I don't think there's a word already existing, but I'm not going to pass up the chance to try and make one. Just combining Latin and Greek roots, a psychophagus would be a "soul eater". There could also be specialized words for each emotion-feeder, such as phobophagus (fear eater), iraphagus (anger/rage eater), etc. Motophagus would be the word for emotion eater, but that's much more questionable than soul eater (psychophagus).

  • 1
    These are not the "common, categorical names" requested by the question.
    – Chenmunka
    Commented Jun 26, 2017 at 7:52
  • @Chenmunka On Stack Exchange, it's generally accepted that if the answer is "there is no answer", it's fine to provide alternatives that do the same thing, albeit in a way different from what the question asked. So, for example, if there isn't a common word, making up one that makes sense is acceptable, so long as it's clearly stated that that's what happened.
    – anon
    Commented Oct 8, 2017 at 16:54

Soul Vampires can be the closest one.

For example, consider the Dementors from Harry Potter, according to the Potter wiki:

Dementors feed upon human happiness, and thus cause depression and despair to anyone near them. They can also consume a person's soul, leaving their victims in a permanent vegetative state, and thus are often referred to as "soul-sucking fiends". They are known to leave a person as an 'empty-shell'.
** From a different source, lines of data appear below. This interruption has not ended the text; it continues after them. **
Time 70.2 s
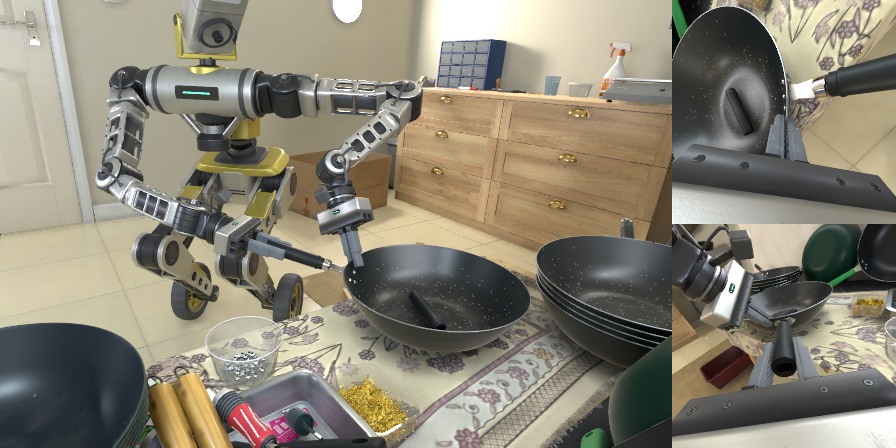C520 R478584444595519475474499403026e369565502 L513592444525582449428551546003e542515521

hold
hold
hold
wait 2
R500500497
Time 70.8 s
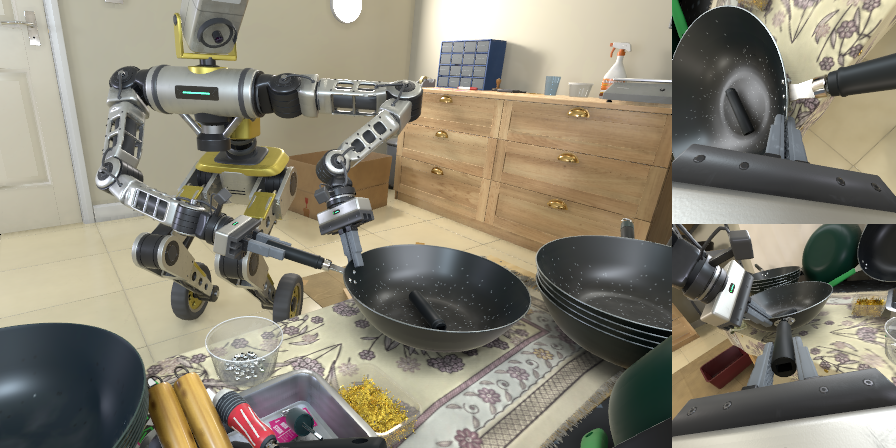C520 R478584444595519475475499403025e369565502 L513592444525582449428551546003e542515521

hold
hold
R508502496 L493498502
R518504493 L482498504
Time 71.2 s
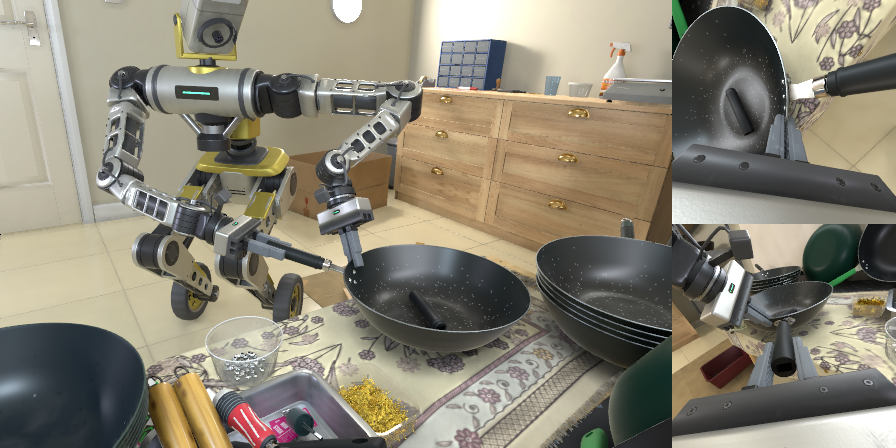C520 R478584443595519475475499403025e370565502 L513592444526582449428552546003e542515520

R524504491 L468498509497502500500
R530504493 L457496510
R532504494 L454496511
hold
So, let's see how they are derived from mythology to fit into HP:

They are among the folkloric psychic vampires, so they definitely belong to a type/class of vampires.
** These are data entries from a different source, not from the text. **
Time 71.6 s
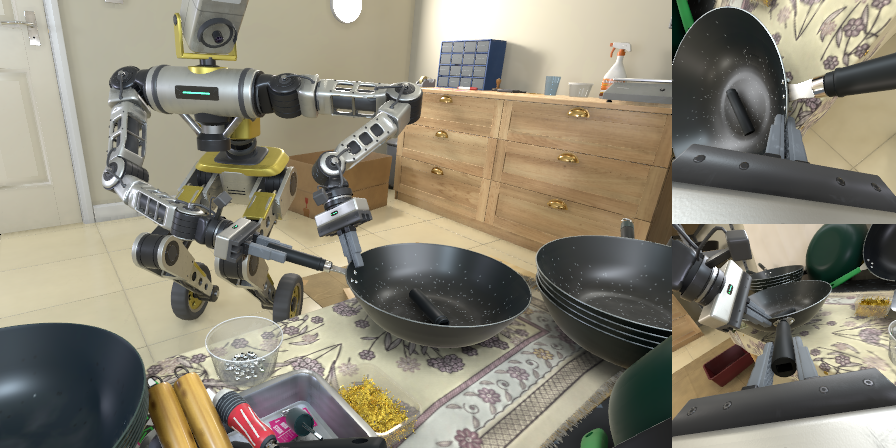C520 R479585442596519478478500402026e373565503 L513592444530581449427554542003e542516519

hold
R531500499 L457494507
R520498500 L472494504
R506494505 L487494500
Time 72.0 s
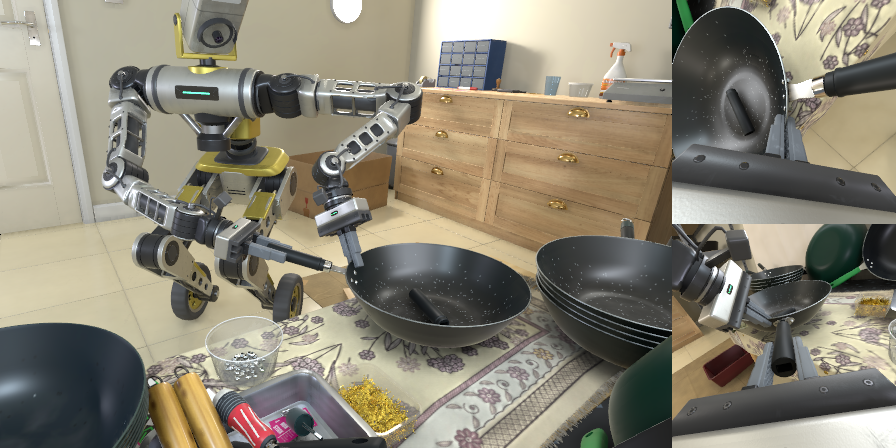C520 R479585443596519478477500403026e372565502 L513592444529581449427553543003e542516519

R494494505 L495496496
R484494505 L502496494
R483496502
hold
So, they can be labelled soul vampires or psychic vampires

A picture from Harry Potter which shows how the soul sucking is done:

enter image description here


Psychic vampires. Here's a Wikipedia entry

There is a popular myth that they feed on people's emotions, especially negative ones. This is also sometimes attributed to people who seem to provoke negative emotions in others on purpose. Basically, one who is considered a narcissist.

  • 1
    That seem to be a modern coinage about people and not about traditional myths or folklore, no?